Bolivia Mercosur membership timeline
| Date | Event |
| 1998 | Bolivia becomes an associate state of Mercosur. |
| 2006 | The government of Evo Morales requests full integration into the bloc. |
| 2023 | The accession protocol is formally delivered to then-President Luis Arce, and Brazil gives its final approval. |
| 2024 | Bolivia approves the accession protocol in its legislative bodies. |
The Chamber of Deputies did so on June 14 and the Chamber of Senators on July 3

== Historical enlargements ==

Applications for accession to Mercosur.
| Applicant | Submitted | Accession / failure rationale |
|---|---|---|
| Argentina | Founder | 26 March 1991 |
| Brazil | Founder | 26 March 1991 |
| Bolivia | Since 2024 | 1 July 2024 |
| Chile |  | Asociate |
| Colombia |  | Asociate |
| Guyana |  | Asociate |
| Paraguay | Founder | 26 March 1991 |
| Panama |  | Asociate |
| Peru |  | Asociate |
| Uruguay | Founder | 26 March 1991 |
| Suriname |  | Asociate |
| New Zealand |  | Observer |
| Mexico |  | Observer |
| Venezuela |  | Suspended |

== Timeline ==
- Pre-Mercosur
- On November 30, 1985, the presidents of Argentina and Brazil signed the Declaration of Foz do Iguaçu, the cornerstone of Mercosur. In 2004, Argentina and Brazil jointly decided that November 30 would be celebrated as the Argentine–Brazilian Friendship Day.
- On July 29, 1986, the Act for Argentine–Brazilian Integration was signed. Through this instrument, the Program for Integration and Cooperation between Argentina and Brazil (PICAB) was established, founded on the principles of gradualism, flexibility, symmetry, balance, preferential treatment toward third markets, progressive harmonization of policies, and business sector participation. The core of PICAB consisted of sectoral protocols in key sectors.
- On April 6, 1988, the Alvorada Act was signed, through which Uruguay joined the regional integration process.
- On November 29, 1988, the Treaty of Integration, Cooperation and Development was concluded. The treaty set a 10-year deadline for the gradual removal of asymmetries.
- On July 6, 1990, the Buenos Aires Act was signed, accelerating the integration schedule and setting December 31, 1994, as the date for establishing the common market.

- Foundation
- On March 26, 1991, Argentina, Brazil, Paraguay, and Uruguay signed the Treaty of Asunción, which adopts the name Mercosur, gives it a basic institutional structure, and establishes a free trade area.

- Expansions
- Chile formalized its association with Mercosur on June 25, 1996, during the 10th Mercosur Summit Meeting, in San Luis, Argentina, through the signing of the Mercosur–Chile Economic Complementation Agreement.
- Bolivia formalized its accession as an associate state at the 11th Mercosur Summit Meeting, in Fortaleza (Brazil), on December 17, 1996, through the signing of the Mercosur–Bolivia Economic Complementation Agreement.
- Peru formalized its association with Mercosur in 2003 by signing the Mercosur–Peru Economic Complementation Agreement (CMC No. 39/03).
- Colombia, Ecuador, and Venezuela formalized their association with Mercosur in 2004 through the signing of the Mercosur–Colombia, Ecuador, and Venezuela Economic Complementation Agreement (CMC No. 59/04).
- Venezuela signed the Protocol of Accession of Venezuela to Mercosur with the rest of the Mercosur members on July 4, 2006.
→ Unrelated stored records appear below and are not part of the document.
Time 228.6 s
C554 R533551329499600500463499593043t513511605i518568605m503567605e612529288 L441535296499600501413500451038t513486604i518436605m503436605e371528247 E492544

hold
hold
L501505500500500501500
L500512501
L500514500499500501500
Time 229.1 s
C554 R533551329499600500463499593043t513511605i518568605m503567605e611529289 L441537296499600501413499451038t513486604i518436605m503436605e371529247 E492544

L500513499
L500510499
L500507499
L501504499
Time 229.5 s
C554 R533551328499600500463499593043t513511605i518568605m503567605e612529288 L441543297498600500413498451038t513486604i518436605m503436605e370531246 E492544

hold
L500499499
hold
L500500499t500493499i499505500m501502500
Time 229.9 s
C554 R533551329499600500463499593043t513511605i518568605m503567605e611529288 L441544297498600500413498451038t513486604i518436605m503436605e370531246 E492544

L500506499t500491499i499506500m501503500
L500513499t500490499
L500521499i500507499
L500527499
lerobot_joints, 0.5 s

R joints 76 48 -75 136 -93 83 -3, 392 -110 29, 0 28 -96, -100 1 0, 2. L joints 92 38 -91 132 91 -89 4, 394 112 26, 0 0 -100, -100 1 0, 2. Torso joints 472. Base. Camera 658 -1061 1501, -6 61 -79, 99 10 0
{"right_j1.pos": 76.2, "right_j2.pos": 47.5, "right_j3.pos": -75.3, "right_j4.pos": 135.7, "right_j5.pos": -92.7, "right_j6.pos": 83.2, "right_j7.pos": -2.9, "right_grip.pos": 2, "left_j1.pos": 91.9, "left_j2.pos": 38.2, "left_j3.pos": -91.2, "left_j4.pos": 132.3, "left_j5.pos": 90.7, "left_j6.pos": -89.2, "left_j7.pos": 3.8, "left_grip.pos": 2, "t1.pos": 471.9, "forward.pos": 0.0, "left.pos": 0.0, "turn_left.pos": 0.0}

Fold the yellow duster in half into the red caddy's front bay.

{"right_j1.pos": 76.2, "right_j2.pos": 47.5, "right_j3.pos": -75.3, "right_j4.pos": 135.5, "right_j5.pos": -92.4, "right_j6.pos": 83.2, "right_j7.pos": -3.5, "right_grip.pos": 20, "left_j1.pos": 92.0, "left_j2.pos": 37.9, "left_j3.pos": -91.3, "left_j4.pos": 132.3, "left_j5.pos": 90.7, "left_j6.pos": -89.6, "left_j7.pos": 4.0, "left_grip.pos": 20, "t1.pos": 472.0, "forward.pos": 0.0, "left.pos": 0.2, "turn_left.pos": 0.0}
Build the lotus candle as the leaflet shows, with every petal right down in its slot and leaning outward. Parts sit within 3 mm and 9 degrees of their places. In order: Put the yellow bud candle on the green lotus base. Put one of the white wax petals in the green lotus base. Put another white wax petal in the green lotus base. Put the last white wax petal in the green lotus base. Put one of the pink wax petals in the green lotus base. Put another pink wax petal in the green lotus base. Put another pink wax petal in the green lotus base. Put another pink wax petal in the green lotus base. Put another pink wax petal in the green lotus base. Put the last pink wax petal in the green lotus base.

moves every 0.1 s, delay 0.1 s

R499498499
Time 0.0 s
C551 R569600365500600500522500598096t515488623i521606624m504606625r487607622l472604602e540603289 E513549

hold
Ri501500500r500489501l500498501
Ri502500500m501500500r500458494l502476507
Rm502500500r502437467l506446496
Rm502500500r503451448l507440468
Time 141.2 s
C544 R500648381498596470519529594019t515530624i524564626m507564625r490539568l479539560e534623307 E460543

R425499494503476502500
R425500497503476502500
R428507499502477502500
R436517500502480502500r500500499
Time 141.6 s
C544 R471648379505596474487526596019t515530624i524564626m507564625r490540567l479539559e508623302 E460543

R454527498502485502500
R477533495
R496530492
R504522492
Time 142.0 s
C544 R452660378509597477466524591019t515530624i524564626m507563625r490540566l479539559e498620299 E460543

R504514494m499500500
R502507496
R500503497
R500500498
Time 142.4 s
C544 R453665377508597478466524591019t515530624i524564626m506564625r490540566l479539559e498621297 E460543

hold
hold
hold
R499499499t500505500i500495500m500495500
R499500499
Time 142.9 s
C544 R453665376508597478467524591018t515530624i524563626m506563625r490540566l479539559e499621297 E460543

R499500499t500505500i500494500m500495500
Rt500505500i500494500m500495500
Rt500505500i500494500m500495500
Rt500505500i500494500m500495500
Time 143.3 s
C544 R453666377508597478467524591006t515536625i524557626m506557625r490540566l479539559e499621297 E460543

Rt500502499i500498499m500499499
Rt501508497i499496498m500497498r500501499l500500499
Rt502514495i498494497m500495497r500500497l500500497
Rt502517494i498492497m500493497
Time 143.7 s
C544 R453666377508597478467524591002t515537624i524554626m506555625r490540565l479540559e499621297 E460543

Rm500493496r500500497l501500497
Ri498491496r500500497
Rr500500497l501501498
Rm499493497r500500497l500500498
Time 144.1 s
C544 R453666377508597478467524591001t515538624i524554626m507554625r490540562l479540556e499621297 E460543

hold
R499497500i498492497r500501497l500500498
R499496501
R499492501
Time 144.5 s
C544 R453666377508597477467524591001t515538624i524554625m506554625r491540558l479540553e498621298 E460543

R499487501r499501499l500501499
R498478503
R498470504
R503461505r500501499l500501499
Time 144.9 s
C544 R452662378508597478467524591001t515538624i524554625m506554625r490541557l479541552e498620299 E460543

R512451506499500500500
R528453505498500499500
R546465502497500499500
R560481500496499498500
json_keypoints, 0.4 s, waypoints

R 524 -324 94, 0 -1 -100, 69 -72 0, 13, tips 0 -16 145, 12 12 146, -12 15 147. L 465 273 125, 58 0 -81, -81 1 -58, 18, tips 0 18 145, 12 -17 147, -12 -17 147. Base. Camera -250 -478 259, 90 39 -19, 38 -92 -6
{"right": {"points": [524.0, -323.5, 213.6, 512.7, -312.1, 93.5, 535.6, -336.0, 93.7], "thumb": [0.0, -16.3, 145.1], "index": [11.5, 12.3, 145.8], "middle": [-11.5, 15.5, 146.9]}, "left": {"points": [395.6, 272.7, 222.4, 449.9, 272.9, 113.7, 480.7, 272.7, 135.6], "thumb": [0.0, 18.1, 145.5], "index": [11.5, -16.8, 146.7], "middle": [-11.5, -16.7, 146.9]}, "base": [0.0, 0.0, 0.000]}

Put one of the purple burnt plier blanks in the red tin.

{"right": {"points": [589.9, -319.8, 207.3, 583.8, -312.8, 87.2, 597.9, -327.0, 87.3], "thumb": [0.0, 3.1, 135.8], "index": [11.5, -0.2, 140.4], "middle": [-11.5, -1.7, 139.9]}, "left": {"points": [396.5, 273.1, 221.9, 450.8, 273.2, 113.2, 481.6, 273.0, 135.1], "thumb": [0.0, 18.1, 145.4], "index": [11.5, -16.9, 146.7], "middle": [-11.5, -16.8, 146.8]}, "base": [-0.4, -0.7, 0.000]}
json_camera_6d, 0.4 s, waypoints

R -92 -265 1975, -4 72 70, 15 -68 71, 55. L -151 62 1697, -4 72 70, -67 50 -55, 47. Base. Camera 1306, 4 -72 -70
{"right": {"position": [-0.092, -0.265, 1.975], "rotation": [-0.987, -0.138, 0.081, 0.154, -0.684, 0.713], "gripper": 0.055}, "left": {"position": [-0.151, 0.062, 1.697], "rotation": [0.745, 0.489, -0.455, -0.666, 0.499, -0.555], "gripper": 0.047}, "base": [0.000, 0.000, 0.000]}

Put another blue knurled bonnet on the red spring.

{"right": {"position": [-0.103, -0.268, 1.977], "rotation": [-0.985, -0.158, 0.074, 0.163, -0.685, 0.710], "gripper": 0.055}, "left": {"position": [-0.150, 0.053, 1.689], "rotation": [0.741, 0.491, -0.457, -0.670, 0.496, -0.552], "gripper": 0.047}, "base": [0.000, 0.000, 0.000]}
After being ratified by the congresses of Argentina, Brazil and Uruguay, and lacking only the ratification of the Paraguay congress, Venezuela remained waiting to become a full member until June 28, 2012, when Paraguay was suspended for breaching the bloc’s democratic agreement. Venezuela’s full ratification as a full member was announced on June 29, 2012 by the president of the group, and this would be formally executed in Rio de Janeiro on July 31, 2012, making it the first enlargement of the bloc since its establishment in 1994. On August 15, 2013, Mercosur lifted the suspension of Paraguay; on December 18, 2013, the Paraguayan Parliament ratified Venezuela’s entry into the regional bloc.